As Pakistan joins more than sixty countries in signing the world’s first UN cybercrime convention, it steps into a global alliance as fraught as it is overdue. Marketed as a milestone against digital predators and transnational fraud, the treaty promises cooperation on hacking, scams, and online child exploitation. Yet beneath the rhetoric of “shared e-evidence” lies a framework that could quietly legitimise global surveillance with only token safeguards.
Supporters call it a necessary weapon against crimes that defy borders. UN Secretary-General António Guterres hailed it as an “important milestone” against scams that “destroy families, steal migrants, and drain billions.” Pakistan, too, faces these dangers. In recent years, ransomware and data breaches have targeted utilities, banks, and telecom networks. Cyber fraud complaints have surged past seventy thousand a year, with more than half involving online financial scams. The appetite for stronger cross-border enforcement is understandable. However, Human Rights Watch cautions that it extends far beyond addressing cybercrime and obligates states to establish broad electronic surveillance powers, including sharing data for any foreign “serious crime” defined as four-plus years in jail. In practice, a Pakistani court could be compelled to release personal communications on vague foreign requests, with no binding requirement for judicial review. Optional human-rights clauses–privacy, transparency, remedy–can simply be ignored. In a country where the Prevention of Electronic Crimes Act has already been used to silence journalists and order arbitrary content takedowns, such powers are combustible.
Pakistan’s digital transformation in recent years has been remarkable and makes careful treaty scrutiny all the more urgent. Today, well over 100 million Pakistanis use the internet.
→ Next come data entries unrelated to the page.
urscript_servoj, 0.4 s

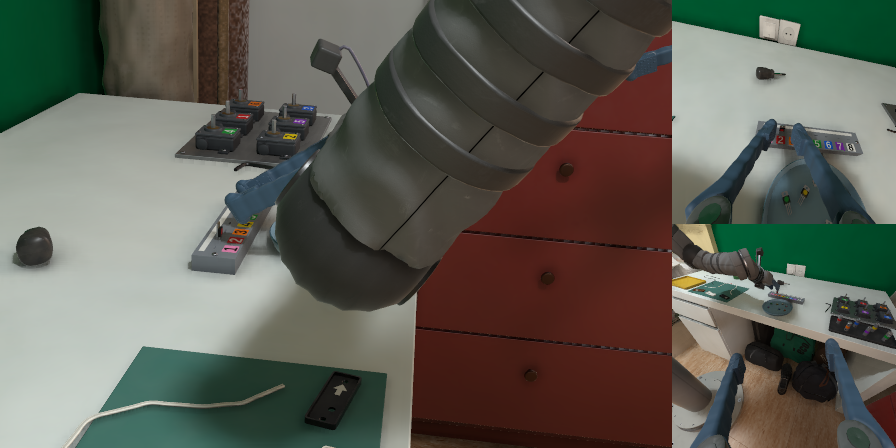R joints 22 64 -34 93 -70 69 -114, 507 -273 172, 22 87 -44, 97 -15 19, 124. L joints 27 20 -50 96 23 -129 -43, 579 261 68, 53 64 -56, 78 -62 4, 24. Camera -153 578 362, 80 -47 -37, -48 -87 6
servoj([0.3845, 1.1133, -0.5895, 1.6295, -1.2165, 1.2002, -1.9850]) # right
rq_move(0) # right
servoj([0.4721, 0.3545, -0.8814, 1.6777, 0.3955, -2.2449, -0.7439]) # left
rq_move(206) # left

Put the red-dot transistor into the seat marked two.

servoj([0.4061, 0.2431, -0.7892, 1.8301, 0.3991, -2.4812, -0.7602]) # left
Mobile penetration is at roughly 78%, and broadband coverage now exceeds 60% of the population.
This connectivity is a double-edged sword. On one hand, Pakistan needs robust defences. Our government rightly deplores how extremist groups spread propaganda via encrypted apps, how criminal networks launder money through crypto, and how ransomware can halt a public utility. A treaty that promised to target, say, ISIS’s online finance networks or global child-porn rings – and to do so with cross-border evidence-sharing – might serve our security interests. Vietnam’s police, where the treaty was signed, even invoked child exploitation and cyberscams as targets.
On the other hand, our regulatory context is still fragile since law enforcement and intelligence agencies operate with little transparency, while cyber-laws have repeatedly been criticised for vague wording and over-reach. Pakistan’s official position has been cautiously supportive so far. Senior officials see the security angle and are determined not to be out of step with geopolitics. But here we must ask: to what price?